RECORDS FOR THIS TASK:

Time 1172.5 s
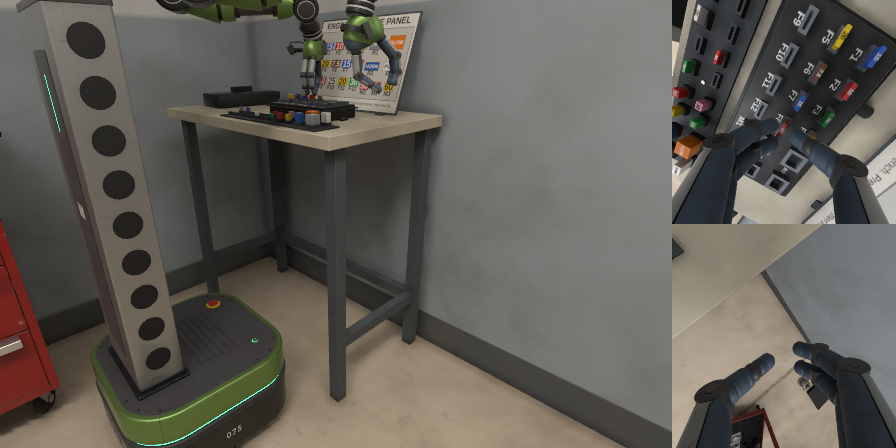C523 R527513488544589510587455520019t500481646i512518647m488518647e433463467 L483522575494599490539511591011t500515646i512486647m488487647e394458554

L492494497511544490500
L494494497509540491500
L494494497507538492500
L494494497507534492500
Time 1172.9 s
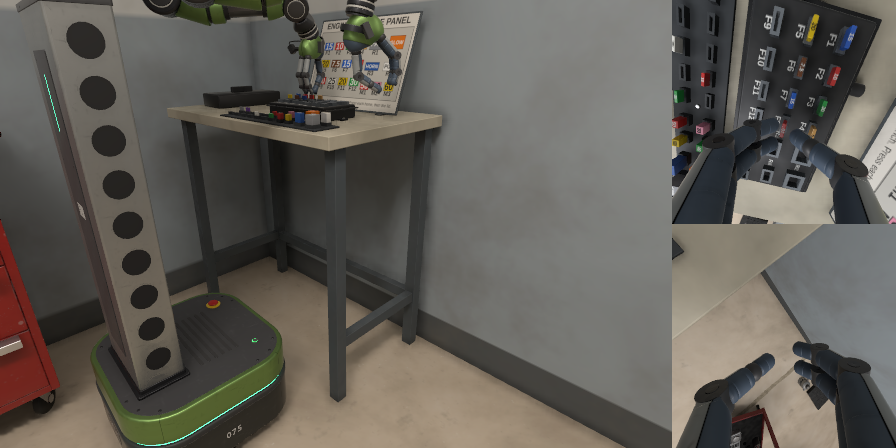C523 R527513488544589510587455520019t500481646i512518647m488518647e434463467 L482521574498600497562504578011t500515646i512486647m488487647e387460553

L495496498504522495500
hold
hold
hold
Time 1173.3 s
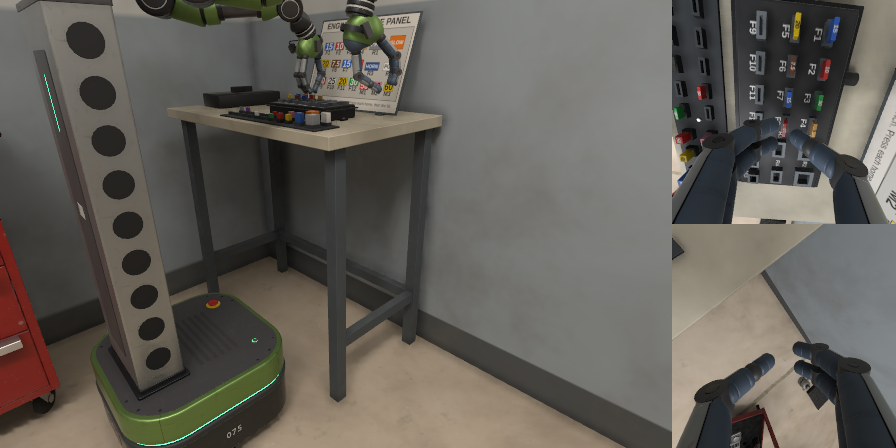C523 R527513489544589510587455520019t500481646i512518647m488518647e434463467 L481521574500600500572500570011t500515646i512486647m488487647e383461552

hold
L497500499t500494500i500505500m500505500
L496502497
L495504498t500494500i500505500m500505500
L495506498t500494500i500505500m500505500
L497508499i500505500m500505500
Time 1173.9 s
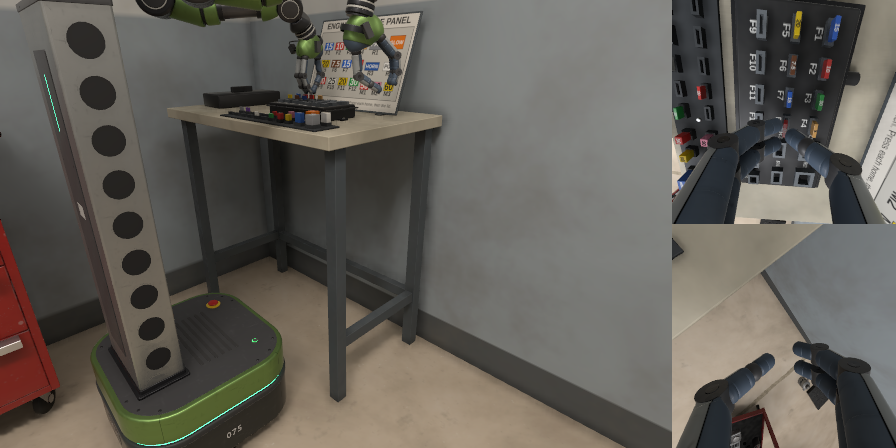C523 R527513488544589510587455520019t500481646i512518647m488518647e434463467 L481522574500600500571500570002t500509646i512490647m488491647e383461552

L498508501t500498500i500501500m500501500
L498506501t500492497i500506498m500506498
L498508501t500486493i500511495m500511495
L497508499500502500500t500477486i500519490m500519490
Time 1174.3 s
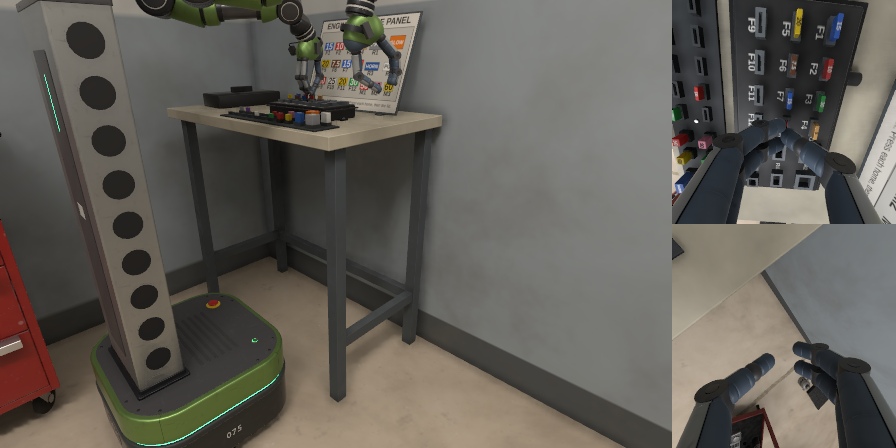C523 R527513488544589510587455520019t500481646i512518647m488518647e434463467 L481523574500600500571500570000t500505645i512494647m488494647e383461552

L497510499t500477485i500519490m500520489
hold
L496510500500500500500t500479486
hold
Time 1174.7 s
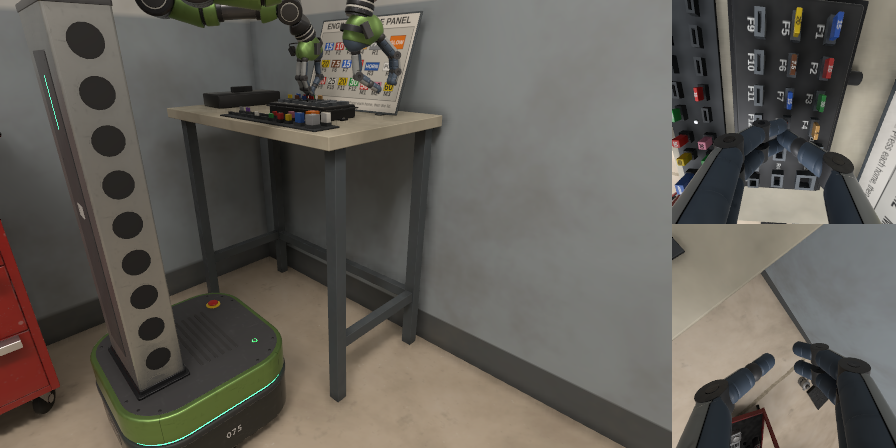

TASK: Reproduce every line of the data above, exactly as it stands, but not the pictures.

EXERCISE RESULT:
Time 1172.5 s
C523 R527513488544589510587455520019t500481646i512518647m488518647e433463467 L483522575494599490539511591011t500515646i512486647m488487647e394458554

L492494497511544490500
L494494497509540491500
L494494497507538492500
L494494497507534492500
Time 1172.9 s
C523 R527513488544589510587455520019t500481646i512518647m488518647e434463467 L482521574498600497562504578011t500515646i512486647m488487647e387460553

L495496498504522495500
hold
hold
hold
Time 1173.3 s
C523 R527513489544589510587455520019t500481646i512518647m488518647e434463467 L481521574500600500572500570011t500515646i512486647m488487647e383461552

hold
L497500499t500494500i500505500m500505500
L496502497
L495504498t500494500i500505500m500505500
L495506498t500494500i500505500m500505500
L497508499i500505500m500505500
Time 1173.9 s
C523 R527513488544589510587455520019t500481646i512518647m488518647e434463467 L481522574500600500571500570002t500509646i512490647m488491647e383461552

L498508501t500498500i500501500m500501500
L498506501t500492497i500506498m500506498
L498508501t500486493i500511495m500511495
L497508499500502500500t500477486i500519490m500519490
Time 1174.3 s
C523 R527513488544589510587455520019t500481646i512518647m488518647e434463467 L481523574500600500571500570000t500505645i512494647m488494647e383461552

L497510499t500477485i500519490m500520489
hold
L496510500500500500500t500479486
hold
Time 1174.7 s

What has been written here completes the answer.